此时陆谨州的承诺在凌奕耳中分外令人安心。
凌奕松了口气。
一连续了两杯茶,等了许久的三位皇子终究是不耐烦了,或许是听到了外头的脚步声,六皇子一拍桌子站了起来:“凌奕你好大的胆子,敢让我们等这么...”
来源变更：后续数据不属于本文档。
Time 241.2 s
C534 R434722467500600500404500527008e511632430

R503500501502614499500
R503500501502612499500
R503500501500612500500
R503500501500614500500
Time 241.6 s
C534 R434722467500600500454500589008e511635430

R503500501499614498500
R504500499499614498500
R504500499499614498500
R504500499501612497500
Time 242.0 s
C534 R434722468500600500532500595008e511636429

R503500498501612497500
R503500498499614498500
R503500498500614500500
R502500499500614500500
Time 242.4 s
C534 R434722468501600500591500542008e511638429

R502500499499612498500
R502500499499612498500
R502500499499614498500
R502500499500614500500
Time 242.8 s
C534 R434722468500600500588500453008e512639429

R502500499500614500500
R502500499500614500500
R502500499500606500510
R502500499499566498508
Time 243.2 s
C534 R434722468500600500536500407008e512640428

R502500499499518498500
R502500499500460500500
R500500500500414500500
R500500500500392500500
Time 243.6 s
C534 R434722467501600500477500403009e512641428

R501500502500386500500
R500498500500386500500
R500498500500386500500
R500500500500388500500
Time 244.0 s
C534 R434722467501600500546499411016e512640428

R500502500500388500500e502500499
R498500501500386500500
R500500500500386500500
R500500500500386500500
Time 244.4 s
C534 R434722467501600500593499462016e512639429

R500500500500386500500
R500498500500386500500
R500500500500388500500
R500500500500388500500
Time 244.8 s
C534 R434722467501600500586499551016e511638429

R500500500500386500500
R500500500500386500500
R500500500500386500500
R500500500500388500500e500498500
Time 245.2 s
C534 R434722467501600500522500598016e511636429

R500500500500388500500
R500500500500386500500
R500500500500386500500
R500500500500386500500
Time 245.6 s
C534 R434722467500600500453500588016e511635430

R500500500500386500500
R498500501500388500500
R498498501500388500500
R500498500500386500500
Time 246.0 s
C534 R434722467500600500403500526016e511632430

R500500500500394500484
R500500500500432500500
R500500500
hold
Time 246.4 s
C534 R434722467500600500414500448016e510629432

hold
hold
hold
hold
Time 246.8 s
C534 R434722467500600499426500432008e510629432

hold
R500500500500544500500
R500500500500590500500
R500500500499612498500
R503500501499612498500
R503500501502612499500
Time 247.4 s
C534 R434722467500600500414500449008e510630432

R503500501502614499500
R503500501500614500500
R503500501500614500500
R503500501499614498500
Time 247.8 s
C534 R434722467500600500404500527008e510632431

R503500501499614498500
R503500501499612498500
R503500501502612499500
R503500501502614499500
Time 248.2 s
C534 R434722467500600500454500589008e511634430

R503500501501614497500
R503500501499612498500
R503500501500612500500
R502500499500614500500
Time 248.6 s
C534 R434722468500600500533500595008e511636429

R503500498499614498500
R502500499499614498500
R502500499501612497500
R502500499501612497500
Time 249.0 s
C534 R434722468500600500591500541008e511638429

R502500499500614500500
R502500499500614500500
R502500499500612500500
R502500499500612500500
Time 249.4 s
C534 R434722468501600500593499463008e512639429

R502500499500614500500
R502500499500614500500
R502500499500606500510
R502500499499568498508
六皇子视线触及到了跟在凌奕身后的陆谨州,瞪大眼睛,将未说出口的话打了个转咽回了肚子里。
...莫名有种狐假虎威之感,是他假陆谨州的威。
“三位皇兄,久等了。”凌奕行了一礼。
陆谨州笑了笑,随意一拱手,挂上了那副熟悉的和善笑容:“诸位皇子光临寒舍,臣不好不招待,只是今日到访,所为何事?”
凌奕暗惊,陆谨州竟然如此不客气,语中暗示尽是也送客的意味。
他对自己也不这样啊。
反观对面三位皇子的态度,诚王虽然恼怒,却并未发火,稀奇。
“陆大人,叨扰了。”
宣王依旧笑吟吟的,而一旁六皇子看向陆谨州的神情竟有些...谄媚。
凌奕陷入沉思,看来他对陆谨州手中的权力有些低估了。
“无事,只是近来听闻七弟受父皇封赏,得封安王,特来道贺。”宣王笑吟吟的看向一旁的诚王:“二哥你说对否?”
诚王冷笑一声:“自然,只是七弟竟无自己的府邸?为何要住在陆大人府中。”
凌奕为何没有府邸,诚王心知肚明。
凌奕还未说话,陆谨州便笑道:“安王身中奇毒,命不久矣,听闻臣府中有一名医,这才在臣府中养病。”
“啊?”凌奕瞪大眼睛,他啥时候中毒了?还命不久矣?
诚王一怔,看向凌奕的神情带上了几分探究,片刻后才叹了口气:“原来如此,可惜七弟年纪轻轻,怎就...可知是何人所为?”
陆谨州摇摇头。
另外二人反应与诚王一致,凌奕看上去虽然瘦弱,却是红光满面精神极好,怎么看都不像是命不久矣的样子。
没人信陆谨州的鬼话。
凌奕心中疑惑,却并未打断陆谨州的话。
“本还想邀七弟去城郊打猎,如今看来是不必了,只希望七弟安心养病,多活些时日。”诚王啧了声。
凌奕皮笑肉不笑:“自然,结义兄弟尚且同年同月同日死,你我乃是亲兄弟,我怎能先二哥一步去了呢。”
诚王咬牙:“只是七弟身上无功无绩,怎好心安理得的受封安王?三弟平南有功,才受封宣王,六弟赈灾有功,却还不如七弟攀高枝儿有用...呵呵。”
诚王的视线转向陆谨州,暗示不言而喻。
“二哥说的没错!”六皇子附和。
皇子攀臣子的高枝儿这话实属无稽之谈,实在可笑,这话显然是在讽刺凌奕。
凌奕倒是不生气,诚王说的没错,他确实是靠着陆谨州才得以摆脱现状。